C'est ici que la compréhension d'un album concept sur cette fête religieuse celtique Irlandaise prend racine. Dans un impressionnant collage de bandes trafiquées et coupées en petits morceaux, nos oreilles perçoivent une collection de séries d'arpèges et de séquences perdues dans un micmac de voix, dont des murmures et des cris d'indigènes. Nos sens ont atteint une autre niveau d'intensité avec cette avalanche de percussions intenses qui sont tambourinées avec force alors que la muraille du titre est toujours ornée de ce recollage des bandes d'enregistrements découpés où on y entend même ces serpentins sonores empruntés à l'univers de Mike Oldfield dans The Songs of Distant Earth. Nous avons atteint les limites de Drifting. Ce dernier tiers de LUGHNASAD 2020 24-bit COLLECTORS EDITION et de son filon d'intensité qui nous atteint pour une seconde fois avec ce mythique chant d'un synthé et de ses parfums de trompettes célestes. Des boom-boom palpitent dans le décor, amplifiant à nouveau cette latente intensité qui dormait depuis Mundo et qui s'était éveillé dans Obsidian. La pièce-titre nous apparait dans toute sa splendeur avec des effets de pétillements organiques et cosmiques et son rythme doux et amplifié par son effet d'écho. C'est comme entendre du Synth-Pop psychédélique où on se dandine comme des ados défoncés à la réglisse.
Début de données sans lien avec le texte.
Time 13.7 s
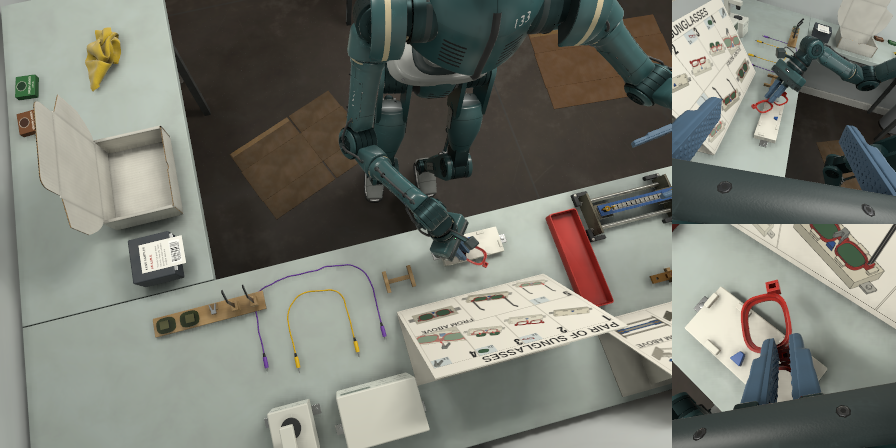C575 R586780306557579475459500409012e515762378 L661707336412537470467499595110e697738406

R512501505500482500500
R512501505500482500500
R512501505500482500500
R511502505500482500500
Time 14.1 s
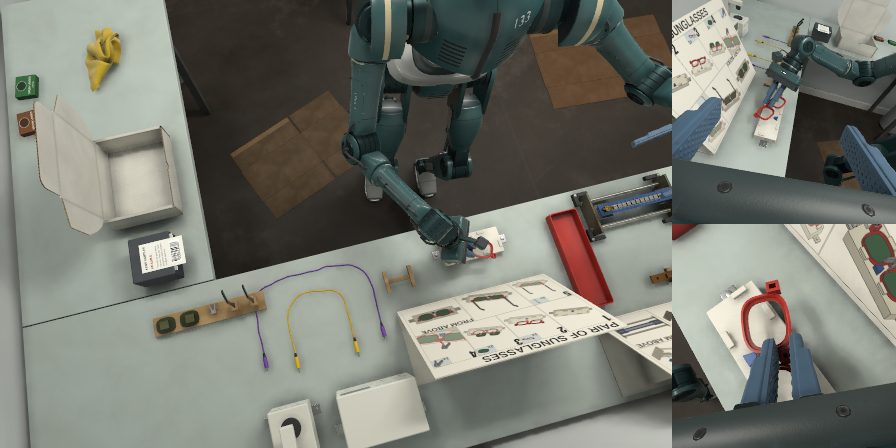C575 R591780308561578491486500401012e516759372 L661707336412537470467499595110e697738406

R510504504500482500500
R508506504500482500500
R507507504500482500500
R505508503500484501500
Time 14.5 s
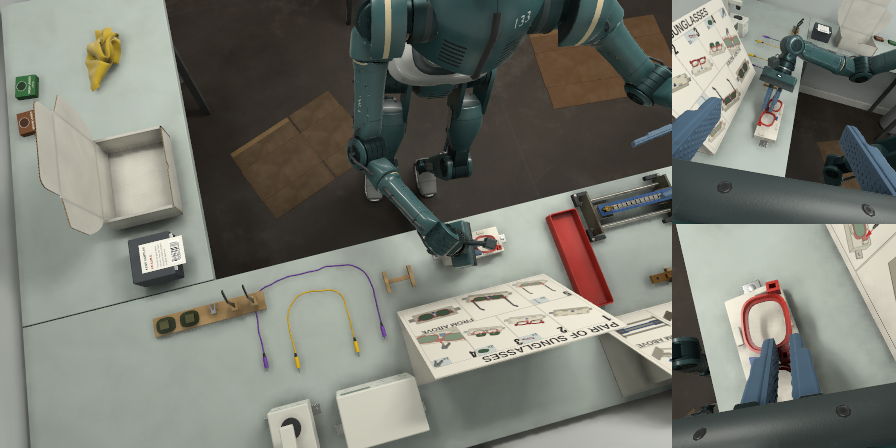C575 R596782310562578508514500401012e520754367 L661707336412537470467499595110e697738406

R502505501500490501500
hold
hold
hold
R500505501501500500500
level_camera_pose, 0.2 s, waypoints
Sobre, le synthé lance des harmonies avec un choix de trompette alors que le rythme s'anime pour redevenir à ses racines. C'est beau et ça replace les idées dans un contexte Pickford. Vanilla suit avec reconstruction plus sobre de Sunstanding. Le principal lien harmonique de l'album, initié dans Sunstanding III revient en plus doux avec un ver-d'oreille qui se dessine dans nos oreilles et qui atteint son nirvana dans la lente finale de Heart et de son rythme fort et lent qui est unique à la signature de AP.
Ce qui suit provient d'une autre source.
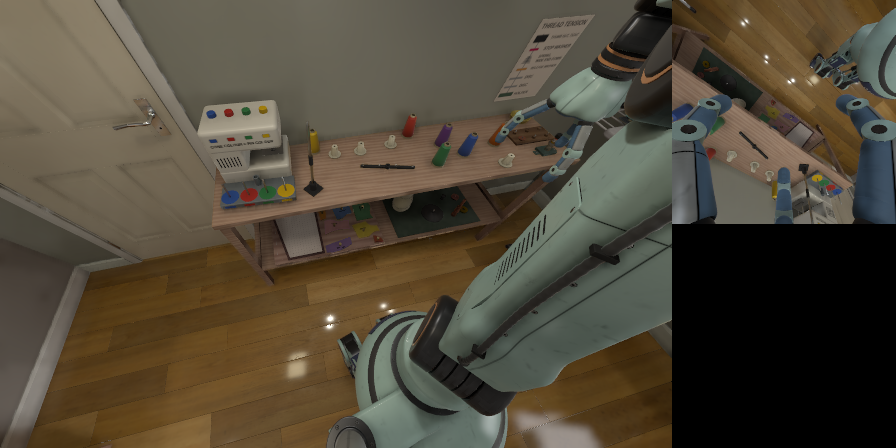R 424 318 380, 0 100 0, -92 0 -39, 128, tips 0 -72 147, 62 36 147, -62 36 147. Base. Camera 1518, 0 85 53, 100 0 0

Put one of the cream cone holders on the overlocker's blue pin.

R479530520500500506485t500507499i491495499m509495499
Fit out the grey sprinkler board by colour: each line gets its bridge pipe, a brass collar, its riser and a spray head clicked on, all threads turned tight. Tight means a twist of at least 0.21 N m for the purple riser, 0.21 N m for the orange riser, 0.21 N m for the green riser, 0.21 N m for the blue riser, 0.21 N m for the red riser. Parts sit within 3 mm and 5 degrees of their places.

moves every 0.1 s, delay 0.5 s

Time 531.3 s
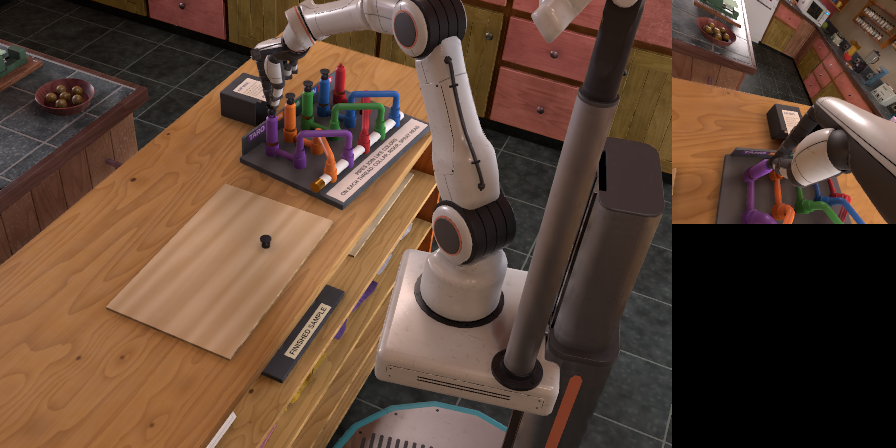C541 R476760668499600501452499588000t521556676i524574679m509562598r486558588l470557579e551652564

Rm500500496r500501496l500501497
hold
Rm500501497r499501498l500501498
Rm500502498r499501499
Tout un phénomène que ce Andy Pickford! J'ai constaté son immense talent de mélodiste lorsque je me suis lancé dans une série de chroniques à propos de ses longs panoramas musicaux entrepris avec la série Harmonics in the Silence en 2016. Cette série d'albums, toujours d'actualité je crois si je me fies à Aphelion et Radio Silence, avait ce don d'étirer au maximum la mélodie dans une immense décoration sonore de plus de 60 minutes. LUGHNASAD 2020 24-bit COLLECTORS EDITION propose de vous faire découvrir son impressionnante vision mélodique avec de longs titres qui exploite le même fil, tout en étant incroyablement intense. La ronde des titres en boni débute avec une version 16-Bits de l'original LUGHNASAD réalisé en 2002. Je vous laisse juge, je préfère le 24-Bits.
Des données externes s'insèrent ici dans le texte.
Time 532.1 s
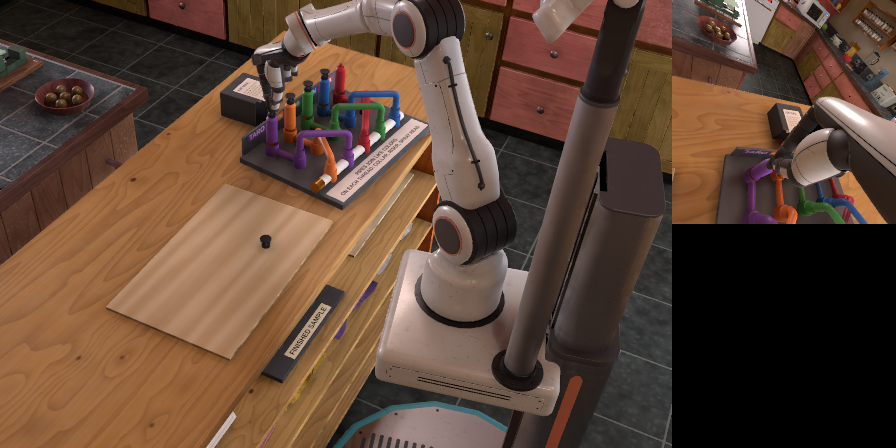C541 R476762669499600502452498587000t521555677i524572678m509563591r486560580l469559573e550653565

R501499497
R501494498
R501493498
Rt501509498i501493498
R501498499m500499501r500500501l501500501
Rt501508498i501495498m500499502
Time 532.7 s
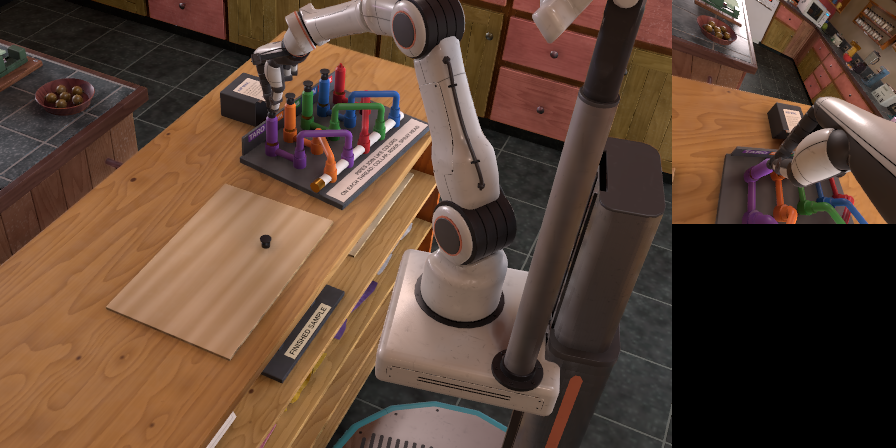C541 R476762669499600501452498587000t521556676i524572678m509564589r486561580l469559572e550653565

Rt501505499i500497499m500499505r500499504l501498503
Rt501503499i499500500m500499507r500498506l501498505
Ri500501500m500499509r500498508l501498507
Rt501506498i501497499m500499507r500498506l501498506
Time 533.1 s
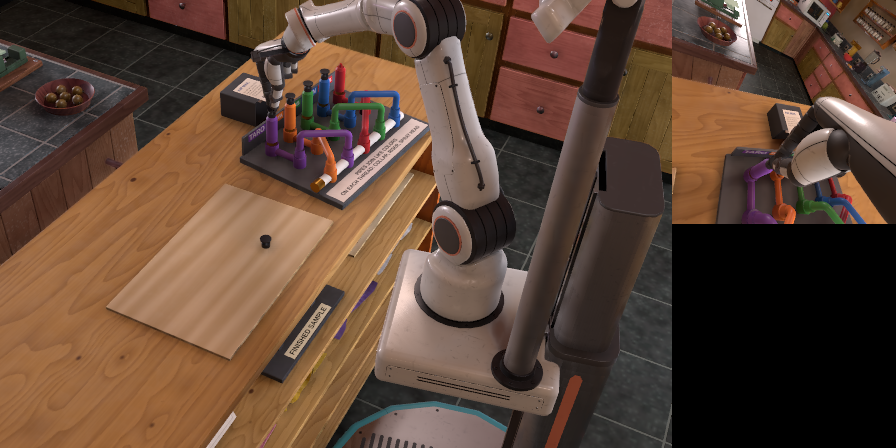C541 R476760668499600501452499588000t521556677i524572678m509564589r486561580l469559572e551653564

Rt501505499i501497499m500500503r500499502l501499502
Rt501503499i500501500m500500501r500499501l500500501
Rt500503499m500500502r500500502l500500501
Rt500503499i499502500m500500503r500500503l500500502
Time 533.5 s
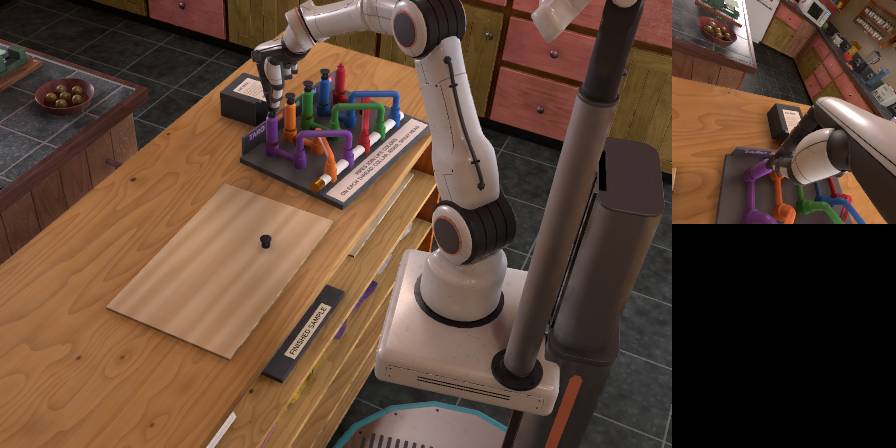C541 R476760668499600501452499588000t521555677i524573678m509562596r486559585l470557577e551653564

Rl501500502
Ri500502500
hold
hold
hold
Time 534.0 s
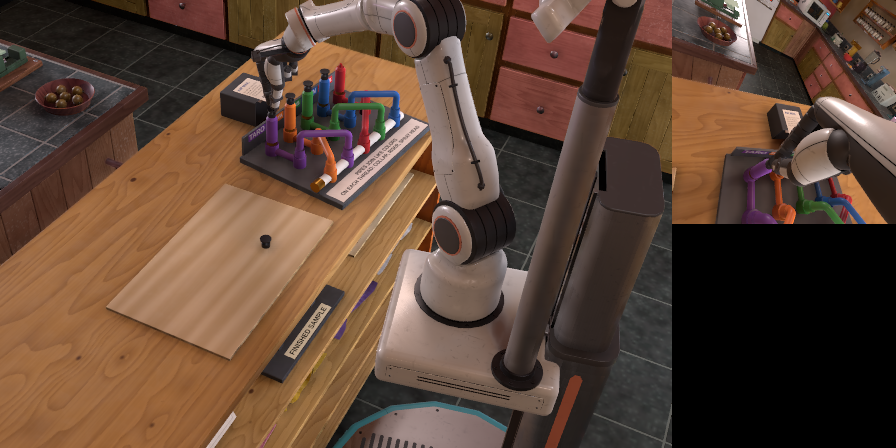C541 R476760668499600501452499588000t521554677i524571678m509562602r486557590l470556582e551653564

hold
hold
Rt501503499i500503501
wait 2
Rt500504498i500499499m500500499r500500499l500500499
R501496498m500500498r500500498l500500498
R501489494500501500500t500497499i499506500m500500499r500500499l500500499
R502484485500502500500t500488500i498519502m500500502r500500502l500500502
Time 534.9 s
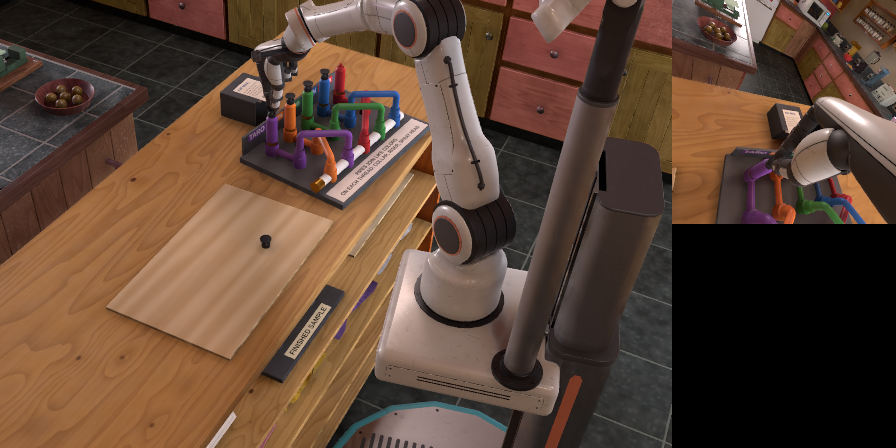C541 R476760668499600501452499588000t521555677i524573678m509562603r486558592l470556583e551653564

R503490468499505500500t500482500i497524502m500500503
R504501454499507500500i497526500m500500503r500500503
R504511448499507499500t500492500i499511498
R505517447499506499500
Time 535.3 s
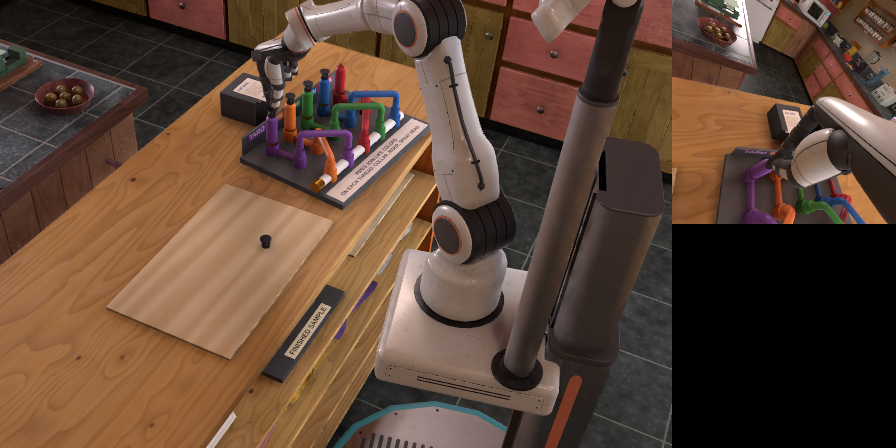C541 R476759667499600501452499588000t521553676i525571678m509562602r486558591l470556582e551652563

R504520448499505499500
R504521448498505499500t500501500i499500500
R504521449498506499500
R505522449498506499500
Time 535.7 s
Just Passin' Thru / Secrets est une très belle extension, ou remix, de la trilogie Sunstanding. Un remix totalement différent avec une meilleur vison philarmonique. J'adore ce lien rythmique saccadé qui sonne comme une guitare faisant rouler ses effets fuzz wah wah en saccades stroboscopiques. Cette version trèèèès allongée de Mnemosyne est sans doute le maillon faible de LUGHNASAD 2020 24-bit COLLECTORS EDITION. Mais on pardonne très vite à Andy qui nous balance un très intense et accrocheur Senanque qui fait très Tangerine Dream dans un genre western apocalyptique. Un croisement entre Flashpoint et The Keep! Une excellente surprise où AP prend tout son temps pour faire évoluer le titre vers un superbe rythme électronique qui va et vient tout en flirtant avec un brin d'Électronica dans une structure cinématographique sculptée dans les univers de Chris Franke, pour le séquenceur, et de Binar, pour les échantillonnages de la voix de voix mourantes et du spectre de la Castafiore. Et que dire de Dreams of Lughnasad (RadioSilence - 2020)? Andy Pickford profite bien de ses 27 minutes afin d'extraire une portion rythmique vivifiée et rafistolée dans plusieurs segments aboutés avec une voix toujours ensorcelant d'une Efle dans son violent orgasme, ajoutant un brin de Binardise dans une autre structure séquencée du genre TD dans les années Schmoelling. Penses-y! Ces deux titres feraient un seul album qu'on en serait très heureux. Cette collection de bonus se termine avec Lughnasad (title track) Remix 2020 qui est nettement plus en mode rock et même Lounge par endroits avec ces souffles de trompettes célestes, alors que Lughnasad (Early Demo) est aussi bonne à entendre.

Voila! Tout une aventure en sons et émotions que cette nouvelle version de LUGHNASAD. Analyser chaque titre séparément ne donne pas une pleine valeur à cette œuvre qui a besoin de ses titres imbriqués afin de bien exprimer le concept et les nombreux filons harmoniques qui vont et viennent avec différents niveaux d'intensité. Une œuvre que je découvre sur le tard et à laquelle je dois faire de la place dans mes top 50 à côté de The Songs of Distant Earth. Vraiment, un autre très beau cadeau de Andy Pickford que ce LUGHNASAD 2020 24-bit COLLECTORS EDITION.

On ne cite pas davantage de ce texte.